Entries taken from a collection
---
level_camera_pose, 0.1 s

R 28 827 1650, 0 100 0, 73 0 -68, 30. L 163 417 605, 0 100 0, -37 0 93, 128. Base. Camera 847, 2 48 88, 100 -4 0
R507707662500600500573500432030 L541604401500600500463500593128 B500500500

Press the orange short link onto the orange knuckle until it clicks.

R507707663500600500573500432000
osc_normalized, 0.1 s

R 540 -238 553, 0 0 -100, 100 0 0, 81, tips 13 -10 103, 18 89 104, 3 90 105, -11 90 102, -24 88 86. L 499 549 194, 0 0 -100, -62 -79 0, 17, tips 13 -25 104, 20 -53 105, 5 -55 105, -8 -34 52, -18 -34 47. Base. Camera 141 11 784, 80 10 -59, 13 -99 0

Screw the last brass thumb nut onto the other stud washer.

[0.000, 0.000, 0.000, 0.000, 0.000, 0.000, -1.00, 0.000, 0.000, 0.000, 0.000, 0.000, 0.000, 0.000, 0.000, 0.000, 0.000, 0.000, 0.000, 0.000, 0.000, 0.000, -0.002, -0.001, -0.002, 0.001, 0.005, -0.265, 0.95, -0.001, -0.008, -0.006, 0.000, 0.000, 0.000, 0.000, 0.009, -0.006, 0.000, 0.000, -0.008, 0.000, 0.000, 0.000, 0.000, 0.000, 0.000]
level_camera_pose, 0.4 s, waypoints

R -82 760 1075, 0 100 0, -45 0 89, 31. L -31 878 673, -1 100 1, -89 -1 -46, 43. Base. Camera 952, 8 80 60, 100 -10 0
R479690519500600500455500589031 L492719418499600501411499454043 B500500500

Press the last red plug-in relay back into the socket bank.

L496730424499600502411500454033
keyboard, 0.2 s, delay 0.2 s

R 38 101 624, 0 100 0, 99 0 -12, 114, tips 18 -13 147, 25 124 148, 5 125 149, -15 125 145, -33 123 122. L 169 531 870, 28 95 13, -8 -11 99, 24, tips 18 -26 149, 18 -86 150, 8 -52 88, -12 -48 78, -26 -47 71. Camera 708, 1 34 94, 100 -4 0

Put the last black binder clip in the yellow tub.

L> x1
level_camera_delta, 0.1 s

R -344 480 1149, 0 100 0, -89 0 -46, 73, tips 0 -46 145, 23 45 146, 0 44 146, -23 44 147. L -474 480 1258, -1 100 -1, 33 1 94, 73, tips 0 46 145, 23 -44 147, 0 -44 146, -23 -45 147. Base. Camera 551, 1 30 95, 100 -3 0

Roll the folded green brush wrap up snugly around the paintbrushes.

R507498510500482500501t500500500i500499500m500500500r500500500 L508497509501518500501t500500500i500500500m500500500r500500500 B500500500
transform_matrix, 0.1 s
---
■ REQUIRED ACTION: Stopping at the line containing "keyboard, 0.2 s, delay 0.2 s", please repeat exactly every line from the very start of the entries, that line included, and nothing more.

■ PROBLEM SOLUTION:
level_camera_pose, 0.1 s

R 28 827 1650, 0 100 0, 73 0 -68, 30. L 163 417 605, 0 100 0, -37 0 93, 128. Base. Camera 847, 2 48 88, 100 -4 0
R507707662500600500573500432030 L541604401500600500463500593128 B500500500

Press the orange short link onto the orange knuckle until it clicks.

R507707663500600500573500432000
osc_normalized, 0.1 s

R 540 -238 553, 0 0 -100, 100 0 0, 81, tips 13 -10 103, 18 89 104, 3 90 105, -11 90 102, -24 88 86. L 499 549 194, 0 0 -100, -62 -79 0, 17, tips 13 -25 104, 20 -53 105, 5 -55 105, -8 -34 52, -18 -34 47. Base. Camera 141 11 784, 80 10 -59, 13 -99 0

Screw the last brass thumb nut onto the other stud washer.

[0.000, 0.000, 0.000, 0.000, 0.000, 0.000, -1.00, 0.000, 0.000, 0.000, 0.000, 0.000, 0.000, 0.000, 0.000, 0.000, 0.000, 0.000, 0.000, 0.000, 0.000, 0.000, -0.002, -0.001, -0.002, 0.001, 0.005, -0.265, 0.95, -0.001, -0.008, -0.006, 0.000, 0.000, 0.000, 0.000, 0.009, -0.006, 0.000, 0.000, -0.008, 0.000, 0.000, 0.000, 0.000, 0.000, 0.000]
level_camera_pose, 0.4 s, waypoints

R -82 760 1075, 0 100 0, -45 0 89, 31. L -31 878 673, -1 100 1, -89 -1 -46, 43. Base. Camera 952, 8 80 60, 100 -10 0
R479690519500600500455500589031 L492719418499600501411499454043 B500500500

Press the last red plug-in relay back into the socket bank.

L496730424499600502411500454033
keyboard, 0.2 s, delay 0.2 s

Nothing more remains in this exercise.